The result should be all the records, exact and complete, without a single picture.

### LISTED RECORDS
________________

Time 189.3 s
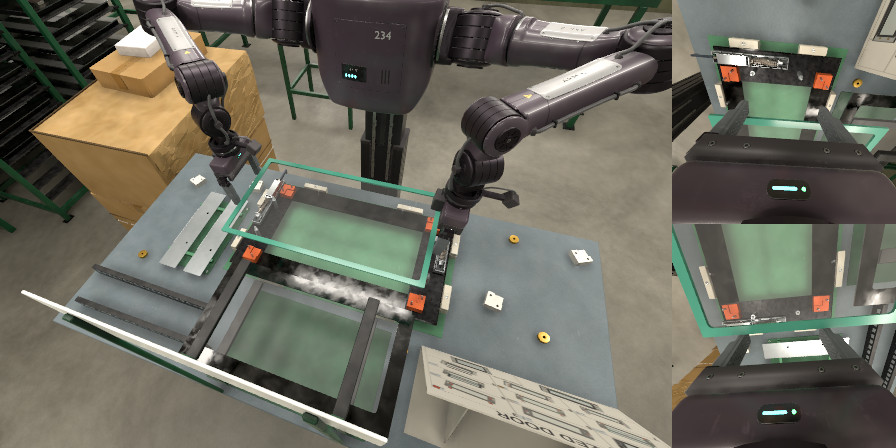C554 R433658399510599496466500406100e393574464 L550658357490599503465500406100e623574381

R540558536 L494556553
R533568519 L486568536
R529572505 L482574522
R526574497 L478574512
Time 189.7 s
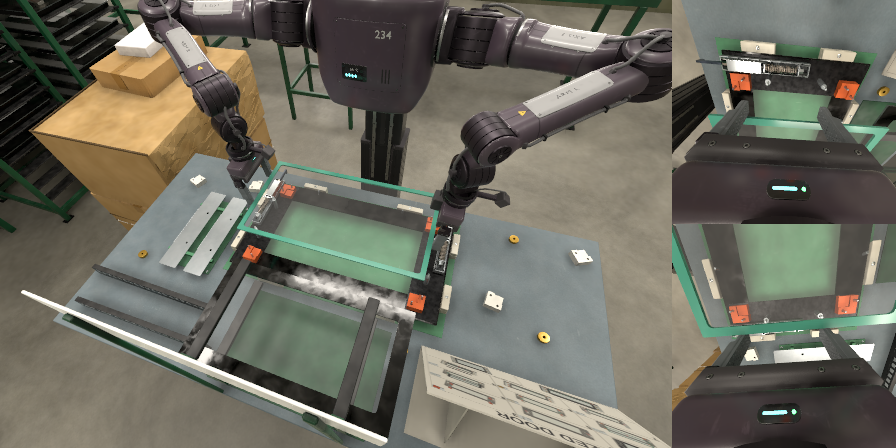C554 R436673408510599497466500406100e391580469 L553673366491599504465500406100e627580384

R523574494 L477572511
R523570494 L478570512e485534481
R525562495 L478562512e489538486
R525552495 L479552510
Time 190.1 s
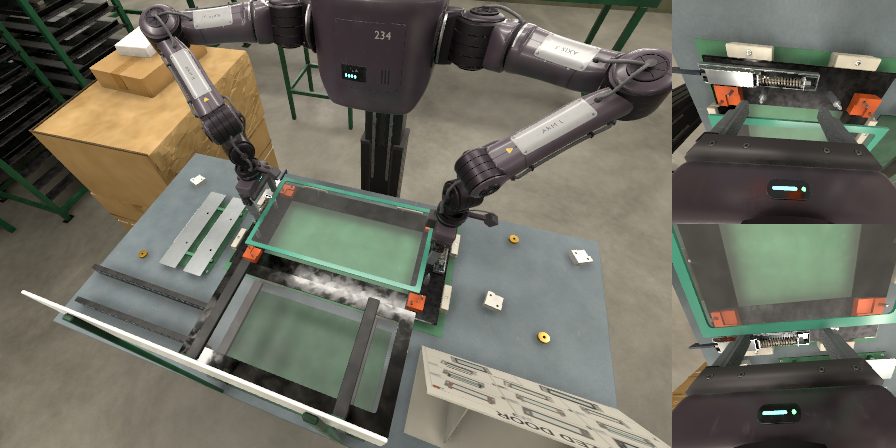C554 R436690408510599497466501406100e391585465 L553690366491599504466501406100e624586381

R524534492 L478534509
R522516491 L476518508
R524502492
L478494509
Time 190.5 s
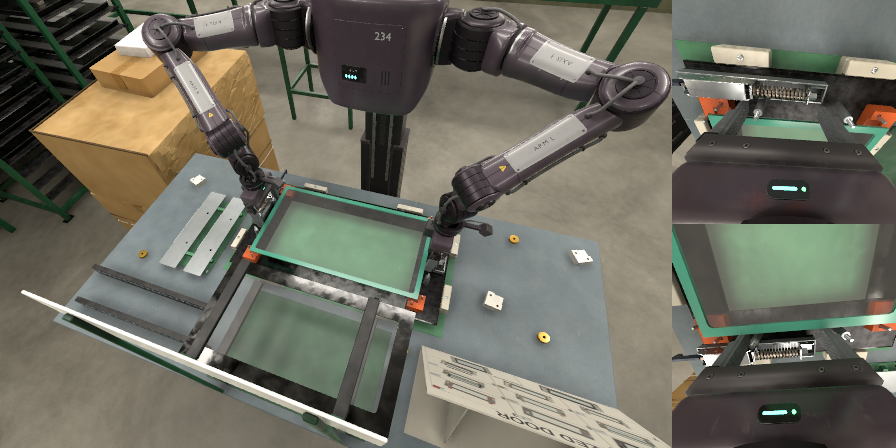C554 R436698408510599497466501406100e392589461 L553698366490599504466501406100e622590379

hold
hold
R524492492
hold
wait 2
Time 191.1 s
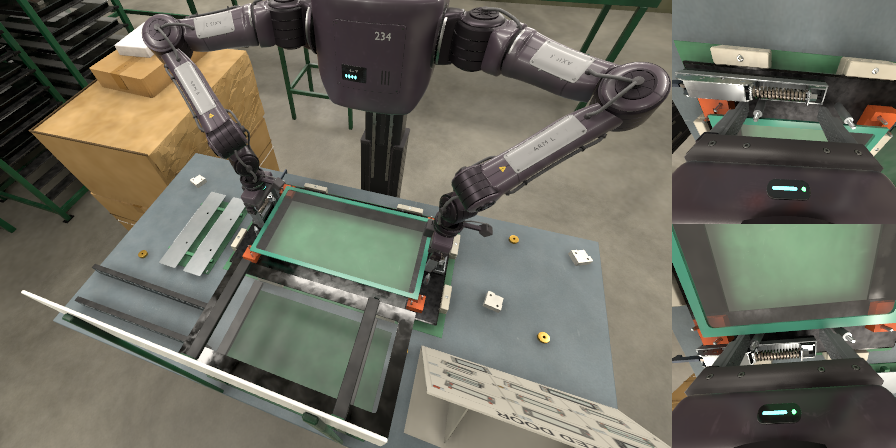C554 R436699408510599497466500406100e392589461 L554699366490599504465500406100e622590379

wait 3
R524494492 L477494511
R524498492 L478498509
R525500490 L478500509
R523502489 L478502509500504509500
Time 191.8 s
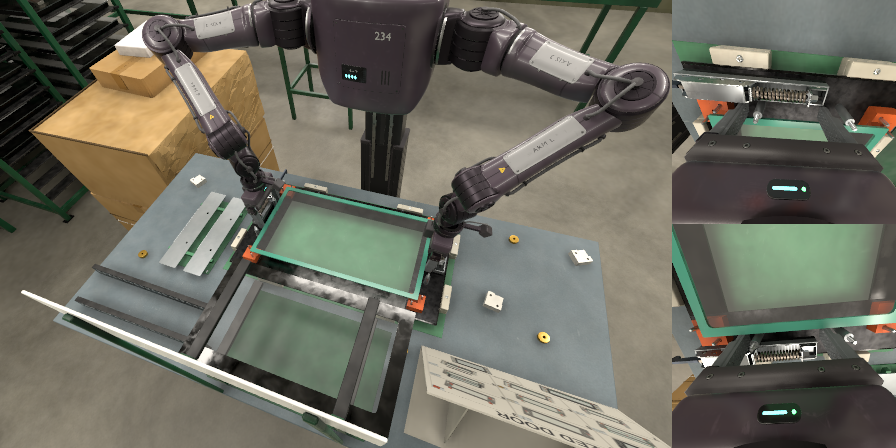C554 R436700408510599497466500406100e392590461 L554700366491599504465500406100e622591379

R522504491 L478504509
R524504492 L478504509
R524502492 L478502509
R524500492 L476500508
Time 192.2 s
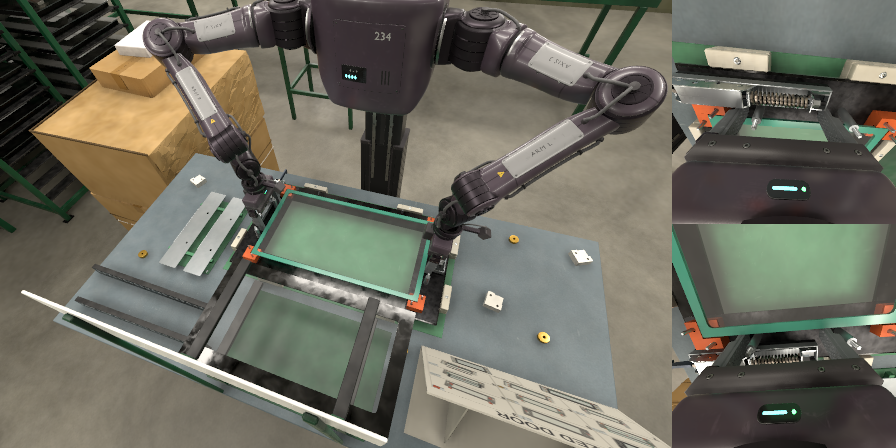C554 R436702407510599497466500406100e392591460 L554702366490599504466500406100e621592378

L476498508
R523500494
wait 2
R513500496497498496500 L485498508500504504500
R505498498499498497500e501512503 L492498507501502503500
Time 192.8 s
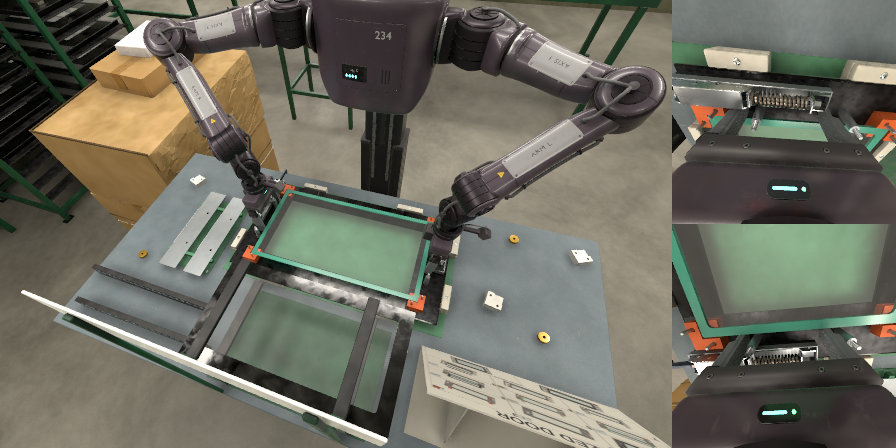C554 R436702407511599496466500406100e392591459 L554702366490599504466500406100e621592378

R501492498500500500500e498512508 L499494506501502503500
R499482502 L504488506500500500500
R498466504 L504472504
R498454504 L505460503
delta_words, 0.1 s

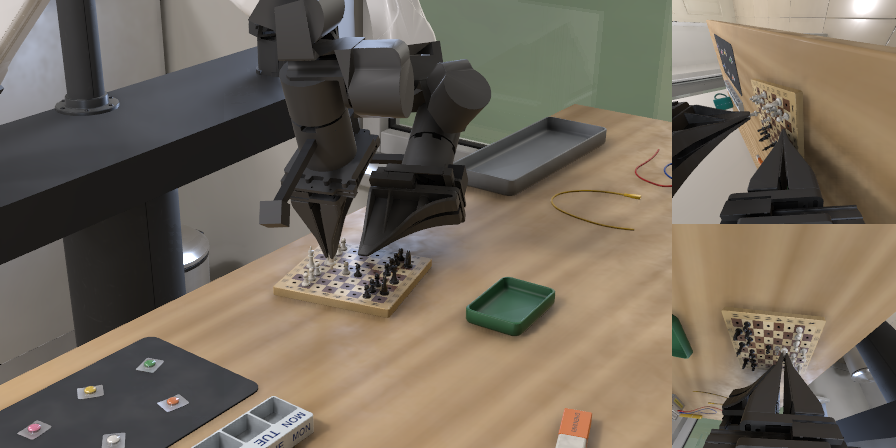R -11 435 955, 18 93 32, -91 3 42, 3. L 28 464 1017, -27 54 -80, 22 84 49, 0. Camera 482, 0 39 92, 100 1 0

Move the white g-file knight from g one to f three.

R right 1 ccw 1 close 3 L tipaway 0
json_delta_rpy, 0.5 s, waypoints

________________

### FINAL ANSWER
Time 189.3 s
C554 R433658399510599496466500406100e393574464 L550658357490599503465500406100e623574381

R540558536 L494556553
R533568519 L486568536
R529572505 L482574522
R526574497 L478574512
Time 189.7 s
C554 R436673408510599497466500406100e391580469 L553673366491599504465500406100e627580384

R523574494 L477572511
R523570494 L478570512e485534481
R525562495 L478562512e489538486
R525552495 L479552510
Time 190.1 s
C554 R436690408510599497466501406100e391585465 L553690366491599504466501406100e624586381

R524534492 L478534509
R522516491 L476518508
R524502492
L478494509
Time 190.5 s
C554 R436698408510599497466501406100e392589461 L553698366490599504466501406100e622590379

hold
hold
R524492492
hold
wait 2
Time 191.1 s
C554 R436699408510599497466500406100e392589461 L554699366490599504465500406100e622590379

wait 3
R524494492 L477494511
R524498492 L478498509
R525500490 L478500509
R523502489 L478502509500504509500
Time 191.8 s
C554 R436700408510599497466500406100e392590461 L554700366491599504465500406100e622591379

R522504491 L478504509
R524504492 L478504509
R524502492 L478502509
R524500492 L476500508
Time 192.2 s
C554 R436702407510599497466500406100e392591460 L554702366490599504466500406100e621592378

L476498508
R523500494
wait 2
R513500496497498496500 L485498508500504504500
R505498498499498497500e501512503 L492498507501502503500
Time 192.8 s
C554 R436702407511599496466500406100e392591459 L554702366490599504466500406100e621592378

R501492498500500500500e498512508 L499494506501502503500
R499482502 L504488506500500500500
R498466504 L504472504
R498454504 L505460503
delta_words, 0.1 s

R -11 435 955, 18 93 32, -91 3 42, 3. L 28 464 1017, -27 54 -80, 22 84 49, 0. Camera 482, 0 39 92, 100 1 0

Move the white g-file knight from g one to f three.

R right 1 ccw 1 close 3 L tipaway 0
json_delta_rpy, 0.5 s, waypoints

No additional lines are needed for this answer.